Без права на ошибку. Спасти свою дочь — страница 23 из 33

Не знаю почему все складывается таким образом, но я очень рада, что Тимошей будет заниматься именно Дима и никто другой.

– Настя! – в палату влетает заплаканная мама. Она бросает куртку на пустое кожаное кресло и кидается ко мне с объятиями.

После нападения Станислава Дима сказал перевести меня с Викой в отдельную палату, и никого постороннего не пропускать.

В отделении усилили бдительность, входные двери закрыты, попасть сюда можно лишь после личного распоряжения Кирилла Александровича. Без разрешения заведующего отделения никому не дозволено ни зайти, ни выйти. Только сотрудникам и то по острой необходимости.

Мне повезло, что Дима в хороших отношениях со своим непосредственным начальником, Кириллом. Иначе бы родителей не пропустили ни при каких обстоятельствах.

– Мама! – выдыхаю, делая шаг вперед.

Врезаюсь в нее, обхватываю за плечи и утыкаюсь в плечо. Она в ответ крепко обнимает меня.

Плачем вместе.

– Доченька моя, – шепчет мама, гладя меня по спине.

Она говорит мне успокаивающие слова, приободряет и не позволяет пасть духом, постоянно тормошит и дергает меня.

Вика словно чувствует мою тревогу и никак не уснет, малышка лежите в кроватке, смотрит на игрушки, которые я для нее развесила и наводит активность, в силу своего возраста, как может, но тем не менее я очень рада этому.

– А где папа? – спрашиваю, немного отмирая. Он должен был уже приехать, недавно звонил, каялся, что остался дома со своим Мики, и поэтому не поехал вместе с мамой и Тимой ко мне.

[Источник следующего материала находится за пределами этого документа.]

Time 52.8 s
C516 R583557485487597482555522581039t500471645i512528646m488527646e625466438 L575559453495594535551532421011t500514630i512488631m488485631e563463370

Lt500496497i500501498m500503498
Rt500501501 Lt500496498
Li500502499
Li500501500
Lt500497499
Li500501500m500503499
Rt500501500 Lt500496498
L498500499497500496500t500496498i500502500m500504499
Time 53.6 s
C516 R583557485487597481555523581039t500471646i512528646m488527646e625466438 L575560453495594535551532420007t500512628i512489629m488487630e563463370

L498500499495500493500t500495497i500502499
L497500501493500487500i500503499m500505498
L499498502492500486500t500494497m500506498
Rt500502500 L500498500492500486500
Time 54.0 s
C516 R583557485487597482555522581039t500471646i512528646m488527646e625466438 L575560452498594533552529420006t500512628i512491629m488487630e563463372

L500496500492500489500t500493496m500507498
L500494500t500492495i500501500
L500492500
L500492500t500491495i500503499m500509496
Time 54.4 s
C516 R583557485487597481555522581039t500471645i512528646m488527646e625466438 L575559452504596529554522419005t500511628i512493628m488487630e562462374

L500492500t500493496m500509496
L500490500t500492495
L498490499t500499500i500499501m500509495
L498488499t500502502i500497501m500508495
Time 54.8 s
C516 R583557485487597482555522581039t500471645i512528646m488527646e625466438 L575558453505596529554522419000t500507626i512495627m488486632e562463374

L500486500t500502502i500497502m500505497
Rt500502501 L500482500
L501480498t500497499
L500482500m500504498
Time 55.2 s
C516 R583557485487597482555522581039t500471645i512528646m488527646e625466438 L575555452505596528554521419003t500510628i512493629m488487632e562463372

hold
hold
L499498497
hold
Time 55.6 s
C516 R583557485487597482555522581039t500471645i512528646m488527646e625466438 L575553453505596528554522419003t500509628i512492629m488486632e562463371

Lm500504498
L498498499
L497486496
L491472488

Теперь винит себя. Говорит, что если б остался с Тимошей, то смог бы его вытащить раньше.

Слушаю его, киваю и даже не пытаюсь переубедить, хоть сама прекрасно понимаю, что не смог бы он помочь. Только бы сам пострадал.

Но говорить об этом не стоит. Потому что сейчас, на эмоциях, голос разума он не услышит. Чувство вины затмевает здравый смысл.

С появлением мамы мне становится гораздо лучше, словно мою батарейку подключили к электросети и напитывают, напитывают, напитывают. В меня мощным потоком льется энергия.

Сил стало больше, в голове чище. Я даже уже могу здраво рассуждать. Пустота и лед, что царили в душе, начинают рассеиваться, я снова чувствую, а не смотрю на происходящее со стороны.

Мама здесь, она рядом, я не одна и это прекрасно. Вместе мы со всем справимся! Я уверена на все сто.

– Папа внизу сидит, его пропустили в зал ожидания, но не станет подниматься, – комментирует мама. – Как только закончится операция, к нему обещал выйти врач и поэтому мы решили, чтобы он сидел там.

– Дима сразу ко мне придет, – говорю, забываясь. – Папа может спокойно приходить к нам.

– Дима? – брови родной женщины подлетают вверх, и на меня устремляется удивленный взгляд. – Кто это?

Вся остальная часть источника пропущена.